Appellant appealed the decision to the Commission, which affirmed and adopted the
ALJ’s opinion. The Commission filed its opinion on November 17, 2008. This timely appeal
followed.
Appellant argues that the Commission’s decision is not supported by substantial
evidence. We disagree. Viewing the evidence in the light most favorable to the Commission,
as we must, substantial evidence supports its denial of benefits. Appellant had a long history
of back problems and the type of fracture that was present at T12 was inconsistent with
appellant’s different accounts of events.
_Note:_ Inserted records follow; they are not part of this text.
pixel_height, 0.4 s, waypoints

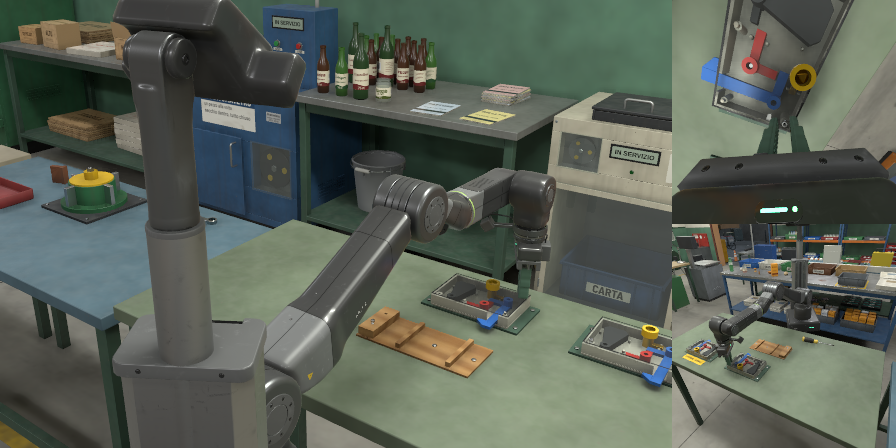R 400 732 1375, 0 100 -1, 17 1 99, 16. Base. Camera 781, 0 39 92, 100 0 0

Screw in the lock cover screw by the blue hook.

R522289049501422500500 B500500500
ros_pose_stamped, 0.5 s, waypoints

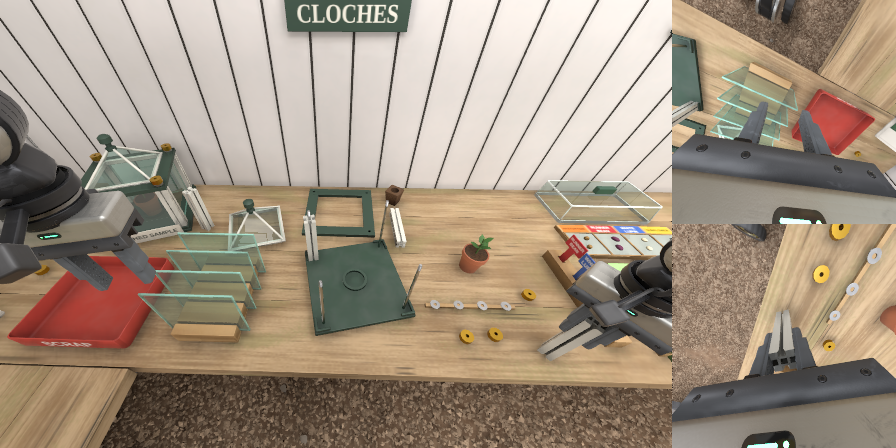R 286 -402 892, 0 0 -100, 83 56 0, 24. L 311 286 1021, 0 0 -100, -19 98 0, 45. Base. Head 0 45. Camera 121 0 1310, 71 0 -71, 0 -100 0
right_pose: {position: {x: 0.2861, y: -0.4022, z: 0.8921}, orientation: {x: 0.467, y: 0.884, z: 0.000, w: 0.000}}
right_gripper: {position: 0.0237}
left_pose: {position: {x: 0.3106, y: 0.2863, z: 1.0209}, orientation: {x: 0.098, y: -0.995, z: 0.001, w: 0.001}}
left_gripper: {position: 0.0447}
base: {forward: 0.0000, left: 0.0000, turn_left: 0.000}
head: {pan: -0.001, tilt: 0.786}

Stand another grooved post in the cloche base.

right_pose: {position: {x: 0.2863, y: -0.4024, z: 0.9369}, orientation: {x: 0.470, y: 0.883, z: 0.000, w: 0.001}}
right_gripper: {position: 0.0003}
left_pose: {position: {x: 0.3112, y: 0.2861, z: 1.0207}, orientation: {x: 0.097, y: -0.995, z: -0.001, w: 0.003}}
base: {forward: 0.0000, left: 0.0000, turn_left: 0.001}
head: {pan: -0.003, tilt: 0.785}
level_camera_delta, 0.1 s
None of appellant’s versions of his fall could generate
the type of axial force necessary to cause the compressed fracture at T12. Additionally,
appellant was not tender at T12, there were no bruises or any other visible signs of injury at
T12, and Drs. Anderson and Drolshagen both opined that appellant’s compressed fracture at
T12 was old. Reasonable minds could reach the Commission’s conclusion that appellant
failed to prove he suffered a compensable injury leading to his compressed fracture at T12 on
November 29, 2006. Therefore, we affirm.
Because appellant failed to prove he suffered a compensable injury on November 29,
2006, we do not reach his argument that substantial evidence does not support the
Commission’s conclusion that his fall was substantially occasioned by the presence of alcohol.
Affirmed.
V AUGHT, C.J., and K INARD, J., agree.